Around the spine, JIT tools handle the rest. The agent loop fetches what the current task actually needs, the spine handles the rest. This composition gets you the latency and reliability of AOT for the common path with the recall and adaptability of JIT for the tail — and it keeps the attended working set small enough that context rot doesn’t bite.

Trade-offs, failure modes, gotchas

Bigger windows don’t make context engineering optional, they raise the stakes. The 1M-token Sonnet 4.6 context window is impressive and you should not fill it. Every long-context benchmark — NoLiMa, Chroma’s context-rot study, lost-in-the-middle — shows performance falling off long before the hard limit. The effective working set is in the low tens of thousands of tokens for most tasks, not the advertised window.

AOT’s silent failure mode is attention dilution. A prompt with 50 marginally-relevant chunks scores worse than the same prompt with 8 carefully-chosen ones, even though the second prompt is missing 42 candidates the first one had. Recall doesn’t translate to answer quality past a point; precision in what you load is the underrated lever.

JIT’s silent failure mode is tool-loop drift. Models can over-search, re-query in circles, or fetch chunks they don’t end up using. Both behaviors cost tokens and inflate latency. Mitigations: tight step caps, an explicit “no-progress” detector (two identical tool calls in a row = abort), and judging the model’s tool-use efficiency as a first-class eval metric alongside answer quality.

The KV/prompt cache rewards AOT structure. If the first half of your context is identical across 95% of your traffic, prompt caching on Claude/OpenAI/Gemini will drop your bill on that prefix to a tiny fraction of the uncached rate. JIT tool results arrive at unpredictable positions and don’t cache. Structure your prompt with the stable parts first (system, role, schemas) and the volatile parts (retrieved chunks, user message) at the end; this single rearrangement can move cache hit rate by 20+ points.

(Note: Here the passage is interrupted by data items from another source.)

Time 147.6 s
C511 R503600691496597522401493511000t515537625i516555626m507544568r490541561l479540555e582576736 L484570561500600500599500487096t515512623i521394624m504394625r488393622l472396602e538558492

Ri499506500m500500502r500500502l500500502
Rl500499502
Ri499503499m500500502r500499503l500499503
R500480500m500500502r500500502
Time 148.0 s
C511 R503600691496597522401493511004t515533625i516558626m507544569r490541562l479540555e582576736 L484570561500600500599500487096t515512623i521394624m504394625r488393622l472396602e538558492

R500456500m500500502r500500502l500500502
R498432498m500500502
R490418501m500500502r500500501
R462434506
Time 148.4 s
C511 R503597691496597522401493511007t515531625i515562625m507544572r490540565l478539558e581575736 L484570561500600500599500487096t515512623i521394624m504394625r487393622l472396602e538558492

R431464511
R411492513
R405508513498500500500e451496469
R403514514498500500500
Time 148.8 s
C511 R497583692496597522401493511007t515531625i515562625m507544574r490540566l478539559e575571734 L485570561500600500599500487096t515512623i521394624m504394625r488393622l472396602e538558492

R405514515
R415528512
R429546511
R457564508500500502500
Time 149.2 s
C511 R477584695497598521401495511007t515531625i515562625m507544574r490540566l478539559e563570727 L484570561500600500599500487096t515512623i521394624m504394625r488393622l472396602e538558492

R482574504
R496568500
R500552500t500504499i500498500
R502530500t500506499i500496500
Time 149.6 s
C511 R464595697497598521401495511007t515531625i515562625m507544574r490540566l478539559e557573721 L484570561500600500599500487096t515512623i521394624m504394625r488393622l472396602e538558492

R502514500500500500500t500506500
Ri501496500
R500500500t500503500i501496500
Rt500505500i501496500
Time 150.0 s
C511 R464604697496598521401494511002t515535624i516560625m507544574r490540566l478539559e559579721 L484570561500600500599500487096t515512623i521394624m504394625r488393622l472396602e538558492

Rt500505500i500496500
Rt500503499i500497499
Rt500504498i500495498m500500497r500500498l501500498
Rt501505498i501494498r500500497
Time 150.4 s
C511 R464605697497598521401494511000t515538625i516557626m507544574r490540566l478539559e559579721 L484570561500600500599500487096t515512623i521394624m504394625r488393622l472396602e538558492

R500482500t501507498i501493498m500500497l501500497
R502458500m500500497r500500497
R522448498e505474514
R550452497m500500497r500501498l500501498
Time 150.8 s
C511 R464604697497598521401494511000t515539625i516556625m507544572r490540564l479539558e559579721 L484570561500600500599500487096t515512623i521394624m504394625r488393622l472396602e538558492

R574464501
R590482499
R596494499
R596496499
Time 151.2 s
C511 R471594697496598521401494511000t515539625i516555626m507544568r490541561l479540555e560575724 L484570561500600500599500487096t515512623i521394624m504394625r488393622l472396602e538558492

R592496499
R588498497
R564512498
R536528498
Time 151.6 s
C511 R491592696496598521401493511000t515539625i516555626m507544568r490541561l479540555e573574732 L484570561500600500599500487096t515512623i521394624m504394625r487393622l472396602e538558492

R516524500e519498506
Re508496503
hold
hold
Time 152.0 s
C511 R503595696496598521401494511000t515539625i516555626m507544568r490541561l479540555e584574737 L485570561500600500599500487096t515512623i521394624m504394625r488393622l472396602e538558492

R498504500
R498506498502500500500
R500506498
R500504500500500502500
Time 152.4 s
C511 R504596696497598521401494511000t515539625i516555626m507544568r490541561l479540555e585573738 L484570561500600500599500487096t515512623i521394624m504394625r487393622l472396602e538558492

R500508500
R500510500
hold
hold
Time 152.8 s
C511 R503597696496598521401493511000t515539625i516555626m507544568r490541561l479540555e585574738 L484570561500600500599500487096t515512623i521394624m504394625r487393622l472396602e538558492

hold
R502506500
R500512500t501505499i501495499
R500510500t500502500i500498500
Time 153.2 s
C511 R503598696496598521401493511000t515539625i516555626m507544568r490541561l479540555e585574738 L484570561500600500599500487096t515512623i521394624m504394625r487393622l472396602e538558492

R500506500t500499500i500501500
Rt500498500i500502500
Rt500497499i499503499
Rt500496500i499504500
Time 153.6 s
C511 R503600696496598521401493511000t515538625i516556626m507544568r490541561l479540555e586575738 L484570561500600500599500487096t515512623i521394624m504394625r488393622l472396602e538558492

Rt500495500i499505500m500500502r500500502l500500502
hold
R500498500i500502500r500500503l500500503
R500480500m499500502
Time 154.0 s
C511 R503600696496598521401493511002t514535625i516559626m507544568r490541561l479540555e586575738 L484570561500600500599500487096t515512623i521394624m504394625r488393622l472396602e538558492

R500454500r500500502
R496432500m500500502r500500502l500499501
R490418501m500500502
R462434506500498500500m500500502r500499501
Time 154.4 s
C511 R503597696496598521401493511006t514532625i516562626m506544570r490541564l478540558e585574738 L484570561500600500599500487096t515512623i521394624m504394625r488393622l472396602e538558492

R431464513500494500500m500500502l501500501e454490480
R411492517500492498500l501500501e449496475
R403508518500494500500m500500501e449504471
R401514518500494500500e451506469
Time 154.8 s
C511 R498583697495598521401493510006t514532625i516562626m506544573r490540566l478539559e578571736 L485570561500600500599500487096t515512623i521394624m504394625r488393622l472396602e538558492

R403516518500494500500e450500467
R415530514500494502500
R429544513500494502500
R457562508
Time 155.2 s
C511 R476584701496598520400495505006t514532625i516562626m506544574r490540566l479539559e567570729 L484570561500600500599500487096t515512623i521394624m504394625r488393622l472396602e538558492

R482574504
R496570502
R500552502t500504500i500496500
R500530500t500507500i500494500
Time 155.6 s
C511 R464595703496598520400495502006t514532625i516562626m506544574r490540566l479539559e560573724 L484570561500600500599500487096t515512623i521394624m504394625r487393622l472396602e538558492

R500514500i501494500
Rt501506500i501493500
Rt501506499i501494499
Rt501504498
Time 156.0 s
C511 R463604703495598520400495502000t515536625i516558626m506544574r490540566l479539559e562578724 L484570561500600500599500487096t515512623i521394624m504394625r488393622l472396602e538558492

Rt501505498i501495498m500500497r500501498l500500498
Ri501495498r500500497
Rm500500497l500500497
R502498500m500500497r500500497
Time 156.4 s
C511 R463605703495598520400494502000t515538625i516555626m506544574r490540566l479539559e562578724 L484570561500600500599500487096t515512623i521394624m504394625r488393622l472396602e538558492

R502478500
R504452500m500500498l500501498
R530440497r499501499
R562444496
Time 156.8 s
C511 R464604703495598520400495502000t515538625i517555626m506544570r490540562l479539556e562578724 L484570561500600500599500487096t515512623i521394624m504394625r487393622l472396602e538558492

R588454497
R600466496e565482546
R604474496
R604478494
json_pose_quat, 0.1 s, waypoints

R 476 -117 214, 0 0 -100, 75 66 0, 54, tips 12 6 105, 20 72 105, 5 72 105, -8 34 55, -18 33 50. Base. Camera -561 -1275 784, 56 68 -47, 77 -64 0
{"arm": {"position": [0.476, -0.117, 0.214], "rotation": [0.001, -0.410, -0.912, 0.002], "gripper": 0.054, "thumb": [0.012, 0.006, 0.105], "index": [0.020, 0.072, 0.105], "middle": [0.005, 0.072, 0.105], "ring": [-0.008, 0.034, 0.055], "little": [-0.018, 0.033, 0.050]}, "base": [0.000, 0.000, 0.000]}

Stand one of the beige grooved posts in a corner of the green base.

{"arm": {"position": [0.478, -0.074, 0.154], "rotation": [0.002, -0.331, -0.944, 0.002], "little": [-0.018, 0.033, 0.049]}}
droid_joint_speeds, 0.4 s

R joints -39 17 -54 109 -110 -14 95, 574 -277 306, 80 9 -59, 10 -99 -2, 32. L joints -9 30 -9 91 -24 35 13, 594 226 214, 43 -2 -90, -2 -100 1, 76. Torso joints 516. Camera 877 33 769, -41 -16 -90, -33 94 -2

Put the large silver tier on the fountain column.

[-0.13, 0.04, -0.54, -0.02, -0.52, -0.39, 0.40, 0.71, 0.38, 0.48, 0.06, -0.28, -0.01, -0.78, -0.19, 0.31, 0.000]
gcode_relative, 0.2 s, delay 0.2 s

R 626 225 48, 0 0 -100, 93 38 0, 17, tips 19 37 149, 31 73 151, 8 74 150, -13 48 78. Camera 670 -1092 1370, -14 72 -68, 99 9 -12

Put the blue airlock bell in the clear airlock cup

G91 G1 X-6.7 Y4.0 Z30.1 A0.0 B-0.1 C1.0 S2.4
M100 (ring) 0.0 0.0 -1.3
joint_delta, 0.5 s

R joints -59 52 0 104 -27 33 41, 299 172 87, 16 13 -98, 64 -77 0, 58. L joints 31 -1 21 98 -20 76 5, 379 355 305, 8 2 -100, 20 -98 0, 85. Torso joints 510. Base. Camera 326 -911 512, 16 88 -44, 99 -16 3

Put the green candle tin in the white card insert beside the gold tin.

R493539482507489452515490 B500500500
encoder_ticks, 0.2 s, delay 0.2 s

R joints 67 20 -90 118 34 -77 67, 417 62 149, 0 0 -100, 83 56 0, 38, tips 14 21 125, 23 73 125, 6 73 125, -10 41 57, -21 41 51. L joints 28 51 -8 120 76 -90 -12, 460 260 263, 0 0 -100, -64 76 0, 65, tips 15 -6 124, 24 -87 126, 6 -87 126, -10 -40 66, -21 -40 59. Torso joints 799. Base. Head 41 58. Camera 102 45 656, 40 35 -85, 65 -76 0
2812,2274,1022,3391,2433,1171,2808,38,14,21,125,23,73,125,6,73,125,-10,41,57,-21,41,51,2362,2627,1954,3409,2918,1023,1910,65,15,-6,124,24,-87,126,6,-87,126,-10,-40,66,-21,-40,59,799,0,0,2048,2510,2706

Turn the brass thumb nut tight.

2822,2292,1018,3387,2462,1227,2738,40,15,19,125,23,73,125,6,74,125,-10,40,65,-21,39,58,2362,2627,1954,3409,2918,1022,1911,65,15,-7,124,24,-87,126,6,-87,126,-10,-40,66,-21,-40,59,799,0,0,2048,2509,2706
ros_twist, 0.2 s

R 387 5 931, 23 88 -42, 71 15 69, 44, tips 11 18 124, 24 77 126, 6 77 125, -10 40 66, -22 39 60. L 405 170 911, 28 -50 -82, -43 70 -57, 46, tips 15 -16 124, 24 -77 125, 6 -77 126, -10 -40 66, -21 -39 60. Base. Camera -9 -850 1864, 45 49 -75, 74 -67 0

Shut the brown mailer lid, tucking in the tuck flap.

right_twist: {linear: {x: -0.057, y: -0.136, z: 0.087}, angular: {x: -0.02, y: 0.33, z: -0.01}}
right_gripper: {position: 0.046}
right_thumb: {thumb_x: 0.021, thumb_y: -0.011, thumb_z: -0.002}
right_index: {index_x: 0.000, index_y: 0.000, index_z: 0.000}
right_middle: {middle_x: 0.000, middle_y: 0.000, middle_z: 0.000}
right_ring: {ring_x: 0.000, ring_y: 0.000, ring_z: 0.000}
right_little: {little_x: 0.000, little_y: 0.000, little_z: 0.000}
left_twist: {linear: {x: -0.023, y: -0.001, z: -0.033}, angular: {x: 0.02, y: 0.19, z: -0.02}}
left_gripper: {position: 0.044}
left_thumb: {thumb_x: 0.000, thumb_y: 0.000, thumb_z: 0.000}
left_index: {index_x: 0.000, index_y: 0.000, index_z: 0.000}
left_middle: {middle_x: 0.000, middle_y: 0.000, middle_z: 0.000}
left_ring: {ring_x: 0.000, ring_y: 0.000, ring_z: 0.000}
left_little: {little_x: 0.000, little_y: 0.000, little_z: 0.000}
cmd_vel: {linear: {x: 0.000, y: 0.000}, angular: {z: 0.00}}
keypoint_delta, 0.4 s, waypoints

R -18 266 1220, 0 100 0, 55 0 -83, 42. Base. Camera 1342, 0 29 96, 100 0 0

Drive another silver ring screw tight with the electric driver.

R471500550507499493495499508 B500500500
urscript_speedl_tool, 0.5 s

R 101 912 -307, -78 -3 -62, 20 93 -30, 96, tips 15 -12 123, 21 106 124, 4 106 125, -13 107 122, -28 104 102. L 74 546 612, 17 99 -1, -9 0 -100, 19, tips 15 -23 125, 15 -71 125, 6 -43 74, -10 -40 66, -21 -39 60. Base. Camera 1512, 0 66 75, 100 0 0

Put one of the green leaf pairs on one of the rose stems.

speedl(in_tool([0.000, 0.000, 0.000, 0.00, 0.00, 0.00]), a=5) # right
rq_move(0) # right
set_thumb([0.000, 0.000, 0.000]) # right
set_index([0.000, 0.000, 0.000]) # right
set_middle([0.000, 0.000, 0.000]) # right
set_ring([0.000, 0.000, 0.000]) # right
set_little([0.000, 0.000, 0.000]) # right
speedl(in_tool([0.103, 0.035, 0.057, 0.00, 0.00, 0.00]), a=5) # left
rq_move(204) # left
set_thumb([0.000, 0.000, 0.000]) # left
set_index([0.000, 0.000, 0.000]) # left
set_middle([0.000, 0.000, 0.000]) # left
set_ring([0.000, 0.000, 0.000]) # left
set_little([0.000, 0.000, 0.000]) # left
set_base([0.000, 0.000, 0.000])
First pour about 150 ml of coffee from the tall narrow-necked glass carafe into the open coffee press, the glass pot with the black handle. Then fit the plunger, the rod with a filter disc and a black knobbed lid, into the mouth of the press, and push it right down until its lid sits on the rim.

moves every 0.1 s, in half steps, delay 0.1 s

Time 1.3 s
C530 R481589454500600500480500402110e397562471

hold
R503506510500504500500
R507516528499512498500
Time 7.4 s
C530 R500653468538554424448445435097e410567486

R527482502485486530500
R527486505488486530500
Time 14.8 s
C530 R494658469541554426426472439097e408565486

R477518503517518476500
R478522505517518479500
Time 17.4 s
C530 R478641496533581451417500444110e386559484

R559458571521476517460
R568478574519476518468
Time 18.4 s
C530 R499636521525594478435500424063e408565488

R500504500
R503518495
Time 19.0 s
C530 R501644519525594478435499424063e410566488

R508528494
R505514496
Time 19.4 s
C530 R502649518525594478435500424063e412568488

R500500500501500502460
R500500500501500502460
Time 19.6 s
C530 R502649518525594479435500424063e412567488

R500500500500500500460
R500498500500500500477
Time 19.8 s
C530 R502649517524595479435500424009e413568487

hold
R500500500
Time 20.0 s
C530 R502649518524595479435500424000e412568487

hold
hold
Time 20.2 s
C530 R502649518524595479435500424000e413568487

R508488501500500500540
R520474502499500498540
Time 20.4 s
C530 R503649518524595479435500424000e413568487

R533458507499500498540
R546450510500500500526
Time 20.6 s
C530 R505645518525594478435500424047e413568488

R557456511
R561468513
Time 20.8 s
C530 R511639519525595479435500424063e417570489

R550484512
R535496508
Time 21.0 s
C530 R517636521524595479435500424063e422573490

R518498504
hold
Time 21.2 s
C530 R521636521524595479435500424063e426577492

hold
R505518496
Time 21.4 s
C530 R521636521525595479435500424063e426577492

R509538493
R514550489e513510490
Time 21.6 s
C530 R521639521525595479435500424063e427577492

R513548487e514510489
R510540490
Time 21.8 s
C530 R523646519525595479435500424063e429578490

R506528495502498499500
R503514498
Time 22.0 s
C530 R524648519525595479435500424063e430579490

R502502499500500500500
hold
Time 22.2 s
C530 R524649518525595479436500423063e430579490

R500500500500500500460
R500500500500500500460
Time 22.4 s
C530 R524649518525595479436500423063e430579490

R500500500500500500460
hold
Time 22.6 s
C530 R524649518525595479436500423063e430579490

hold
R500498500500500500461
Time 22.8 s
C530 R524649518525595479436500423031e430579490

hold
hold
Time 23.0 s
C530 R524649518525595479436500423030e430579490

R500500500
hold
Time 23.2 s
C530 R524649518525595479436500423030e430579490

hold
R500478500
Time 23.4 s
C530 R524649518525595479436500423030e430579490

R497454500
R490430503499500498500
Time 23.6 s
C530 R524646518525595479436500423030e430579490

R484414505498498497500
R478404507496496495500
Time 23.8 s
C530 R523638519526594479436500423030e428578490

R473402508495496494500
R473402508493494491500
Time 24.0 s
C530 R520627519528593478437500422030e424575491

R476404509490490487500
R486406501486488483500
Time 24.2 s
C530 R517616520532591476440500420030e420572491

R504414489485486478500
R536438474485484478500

Structured payloads beat prose for facts the model needs to use deterministically. “The plan is enterprise” inside a JSON <facts> block is more reliably retrieved than the same sentence buried in a paragraph. The reason is positional: structured fields are at fixed offsets and the model’s attention learns to fetch by key, while prose facts get the same lost-in-the-middle treatment as everything else.

Conversation history is the most-ignored context. Multi-turn agents accumulate tool calls, observations, and assistant messages that quickly dominate the window. The naive “include every prior turn” policy is what produces the conversation-grows-until-the-API-rejects-it failure mode. Truncation, summarization, and compaction are the JIT analogues for message history; we’ll spend several articles on them in the Memory subtree.

Eval before, eval after. Every change to the assembly logic — adding a new structured field, reordering chunks, increasing the JIT step cap — should run against the RAG evaluation harness. Context engineering changes are easy to ship and hard to feel in dev; the eval set is the only honest signal.